From looking at the migration path we can see that the modern humans' ability to exploit the coastal environment was key through the southern coasts of Asia.


By the time humans reached Europe, Neanderthals were already there for about 250.000 years.

Do you know how Much Neanderthal DNA is in Modern Humans?
Beginning around 2005, genomic sequencing found evidence of Neanderthal DNA in modern humans, and we now know that the DNA of humans alive today is 1-4% Neanderthal. “This admixture was created roughly 200,000 years ago when the first humans moving out of Africa mated with Neanderthals in Europe, and that the exchange went both ways, with some human-Neanderthal offspring later returning to Africa," according to a study published in Cell.

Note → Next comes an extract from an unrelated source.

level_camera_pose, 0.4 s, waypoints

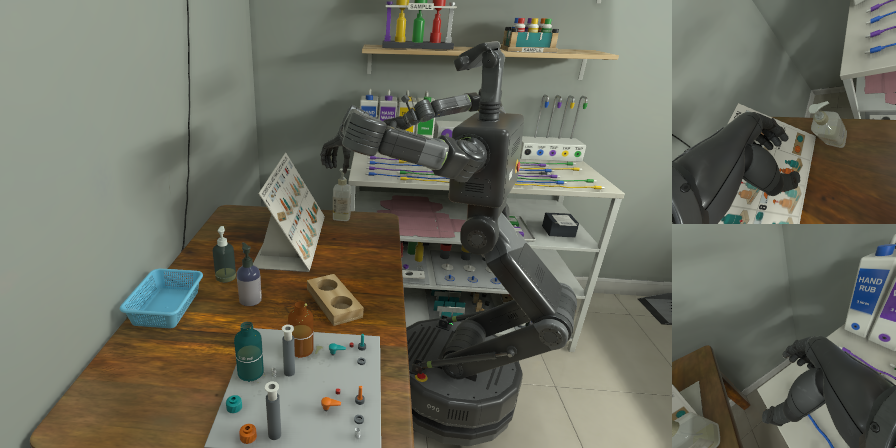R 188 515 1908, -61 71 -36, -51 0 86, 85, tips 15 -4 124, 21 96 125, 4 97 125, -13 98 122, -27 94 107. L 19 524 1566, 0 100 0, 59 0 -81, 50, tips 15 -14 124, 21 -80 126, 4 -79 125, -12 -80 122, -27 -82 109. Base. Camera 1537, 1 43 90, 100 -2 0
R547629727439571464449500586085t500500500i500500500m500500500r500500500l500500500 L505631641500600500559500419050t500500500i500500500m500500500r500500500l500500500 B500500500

Both Homo sapiens and Neanderthals shared a common ancestor called Homo heidelbergensis.



Homo sapiens, Neanderthals and Denisovans migration path
Homo sapiens, Neanderthals and Denisovans migration path

Beringia, a land bridge between Russia and Alaska, exposed when the sea levels dropped as a result of the Ice Age, allowed humans to reach the Americas from northeast Asia.



Homo sapiens, Beringian migration
Homo sapiens, Beringian migration

Finally all hominin species die out, except for Homo sapiens.